May 28, 2024

Sri Lanka trade deficit narrows in March 2020

3 min read

According to the latest external trade data released by the Central Bank, country’s trade deficit had narrowed in March 2020 as imports fell more than the decline in exports.

The COVID-19 pandemic and the imposition of a partial lockdown in Sri Lanka in the second half of March 2020 affected external sector performance in March 2020.

Breakdown in supply and demand chains along with the interruption of domestic production processes resulted in a notable decline in merchandise exports as well as merchandise imports.

However, with a greater decline in the expenditure on imports compared to the decline in earnings from exports, the trade deficit narrowed over the same period in 2019.

The deficit in the trade account narrowed in March 2020 to US dollars 549 million, from US dollars 592 million in March 2019, as the decline in imports in value terms exceeded the decline in exports.

However, on a cumulative basis, the trade deficit widened to US dollars 1,853 million during the first three months of 2020 from US dollars 1,661 million in the corresponding period of 2019.
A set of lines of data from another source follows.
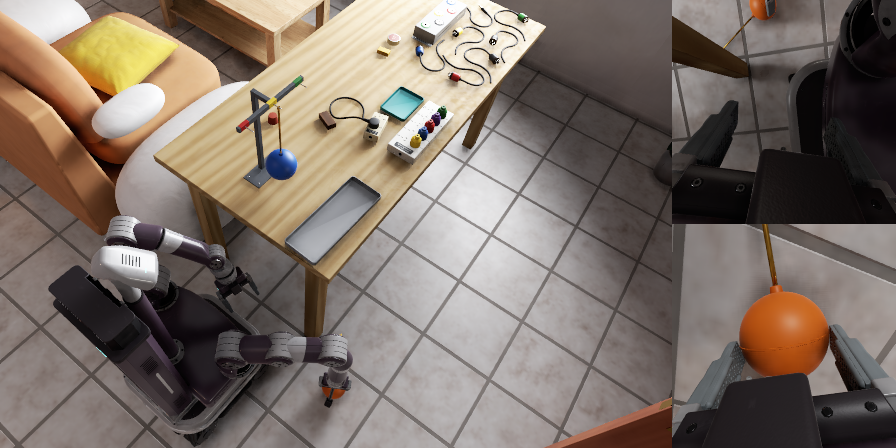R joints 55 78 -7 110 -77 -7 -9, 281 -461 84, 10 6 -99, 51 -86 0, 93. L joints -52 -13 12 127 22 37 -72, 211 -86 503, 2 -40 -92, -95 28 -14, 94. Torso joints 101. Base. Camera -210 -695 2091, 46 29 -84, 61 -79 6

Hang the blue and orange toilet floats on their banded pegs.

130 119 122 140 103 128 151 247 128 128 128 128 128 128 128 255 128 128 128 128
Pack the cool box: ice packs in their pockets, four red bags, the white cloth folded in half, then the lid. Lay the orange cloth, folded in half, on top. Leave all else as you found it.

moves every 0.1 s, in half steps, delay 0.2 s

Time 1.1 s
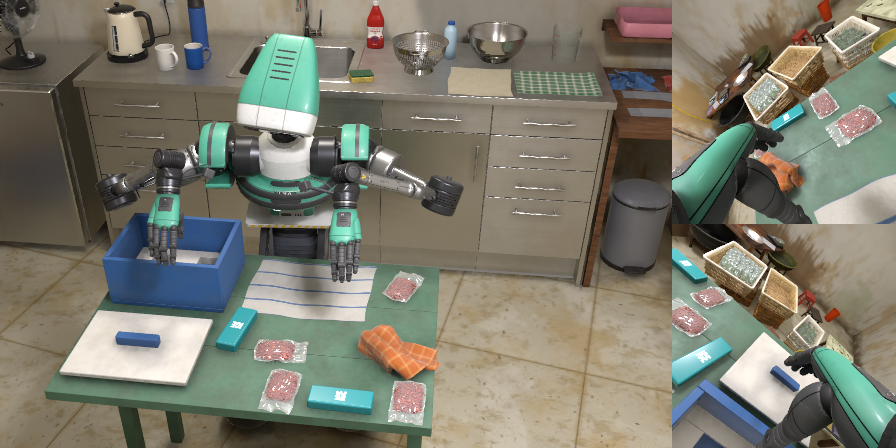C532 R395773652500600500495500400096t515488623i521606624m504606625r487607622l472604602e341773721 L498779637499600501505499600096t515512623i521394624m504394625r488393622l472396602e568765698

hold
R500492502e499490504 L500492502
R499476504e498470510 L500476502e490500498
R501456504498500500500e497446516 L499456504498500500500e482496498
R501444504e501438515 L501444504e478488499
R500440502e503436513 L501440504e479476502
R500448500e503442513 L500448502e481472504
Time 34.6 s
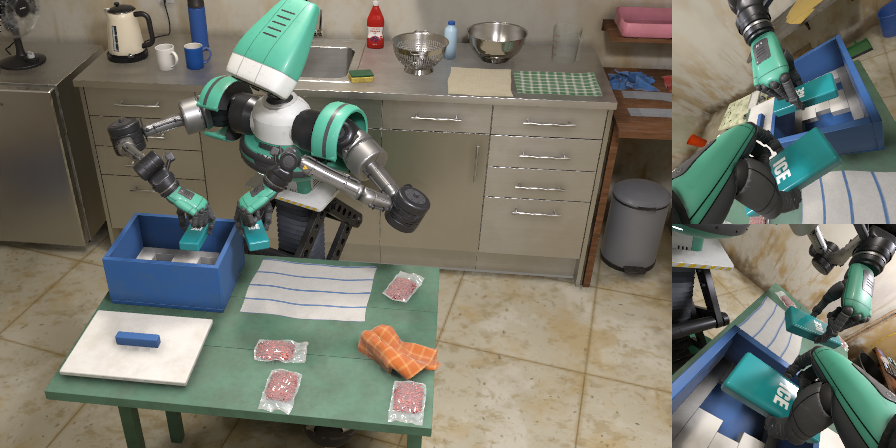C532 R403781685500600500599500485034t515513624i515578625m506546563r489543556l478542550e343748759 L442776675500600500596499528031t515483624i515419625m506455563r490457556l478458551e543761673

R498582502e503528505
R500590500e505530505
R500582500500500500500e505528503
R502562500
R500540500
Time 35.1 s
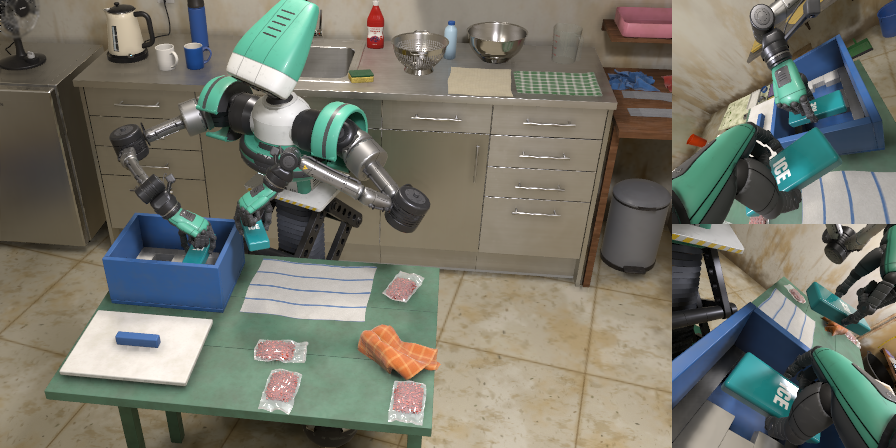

Meanwhile, terms of trade, i.e., the ratio of the price of exports to the price of imports, improved by 25.7 per cent (year on year) in March 2020, due to the increase in export prices and decline in import prices.

Performance of Merchandise Exports

Earnings from merchandise exports declined significantly, on a year on year basis, by 42.3 per cent to US dollars 656 million in March 2020, reversing the marginal growth recorded in February 2020. Disruptions to domestic production processes, disruptions to export related services due to the imposition of curfew and disruptions to both domestic and global supply and demand chains due to the outbreak of the COVID-19 pandemic were the main reasons for this sharp decline in the earnings from exports.

Accordingly, all major exports sectors; agricultural, industrial and mineral exports, recorded significant contractions in March 2020. Major export products such as textiles and garments, tea, rubber products, gems, diamonds and jewellery, machinery and mechanical appliances, seafood and coconut mainly contributed to the decline in export earnings. However, earnings from minor agricultural products exports recorded a growth during the month.

The export volume index in March 2020 declined by 45.1 per cent, while the export unit value index improved by 7.3 per cent, indicating that the decline in exports was driven entirely by lower volumes when compared to March 2019.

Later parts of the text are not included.